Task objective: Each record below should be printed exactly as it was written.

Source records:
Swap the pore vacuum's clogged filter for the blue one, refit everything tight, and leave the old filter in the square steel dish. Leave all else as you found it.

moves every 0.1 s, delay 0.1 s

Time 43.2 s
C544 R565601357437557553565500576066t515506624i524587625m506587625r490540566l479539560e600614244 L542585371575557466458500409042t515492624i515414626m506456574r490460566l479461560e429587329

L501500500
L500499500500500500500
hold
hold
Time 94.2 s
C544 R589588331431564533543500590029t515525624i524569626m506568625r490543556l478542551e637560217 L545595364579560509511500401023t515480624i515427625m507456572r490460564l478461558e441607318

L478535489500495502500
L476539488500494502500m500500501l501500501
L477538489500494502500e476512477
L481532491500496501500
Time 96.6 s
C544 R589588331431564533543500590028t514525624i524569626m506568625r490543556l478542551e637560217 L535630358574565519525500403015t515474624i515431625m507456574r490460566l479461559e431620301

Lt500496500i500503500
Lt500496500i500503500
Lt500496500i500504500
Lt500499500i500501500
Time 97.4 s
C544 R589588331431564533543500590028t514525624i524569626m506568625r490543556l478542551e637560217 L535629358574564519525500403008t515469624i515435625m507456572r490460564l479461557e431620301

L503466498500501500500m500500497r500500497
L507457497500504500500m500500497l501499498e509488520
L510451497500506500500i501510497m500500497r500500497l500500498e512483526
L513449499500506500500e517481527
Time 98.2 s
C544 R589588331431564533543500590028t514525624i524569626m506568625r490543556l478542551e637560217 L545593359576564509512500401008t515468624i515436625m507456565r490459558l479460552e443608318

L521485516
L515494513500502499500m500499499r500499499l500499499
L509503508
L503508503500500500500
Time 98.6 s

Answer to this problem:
Swap the pore vacuum's clogged filter for the blue one, refit everything tight, and leave the old filter in the square steel dish. Leave all else as you found it.

moves every 0.1 s, delay 0.1 s

Time 43.2 s
C544 R565601357437557553565500576066t515506624i524587625m506587625r490540566l479539560e600614244 L542585371575557466458500409042t515492624i515414626m506456574r490460566l479461560e429587329

L501500500
L500499500500500500500
hold
hold
Time 94.2 s
C544 R589588331431564533543500590029t515525624i524569626m506568625r490543556l478542551e637560217 L545595364579560509511500401023t515480624i515427625m507456572r490460564l478461558e441607318

L478535489500495502500
L476539488500494502500m500500501l501500501
L477538489500494502500e476512477
L481532491500496501500
Time 96.6 s
C544 R589588331431564533543500590028t514525624i524569626m506568625r490543556l478542551e637560217 L535630358574565519525500403015t515474624i515431625m507456574r490460566l479461559e431620301

Lt500496500i500503500
Lt500496500i500503500
Lt500496500i500504500
Lt500499500i500501500
Time 97.4 s
C544 R589588331431564533543500590028t514525624i524569626m506568625r490543556l478542551e637560217 L535629358574564519525500403008t515469624i515435625m507456572r490460564l479461557e431620301

L503466498500501500500m500500497r500500497
L507457497500504500500m500500497l501499498e509488520
L510451497500506500500i501510497m500500497r500500497l500500498e512483526
L513449499500506500500e517481527
Time 98.2 s
C544 R589588331431564533543500590028t514525624i524569626m506568625r490543556l478542551e637560217 L545593359576564509512500401008t515468624i515436625m507456565r490459558l479460552e443608318

L521485516
L515494513500502499500m500499499r500499499l500499499
L509503508
L503508503500500500500
Time 98.6 s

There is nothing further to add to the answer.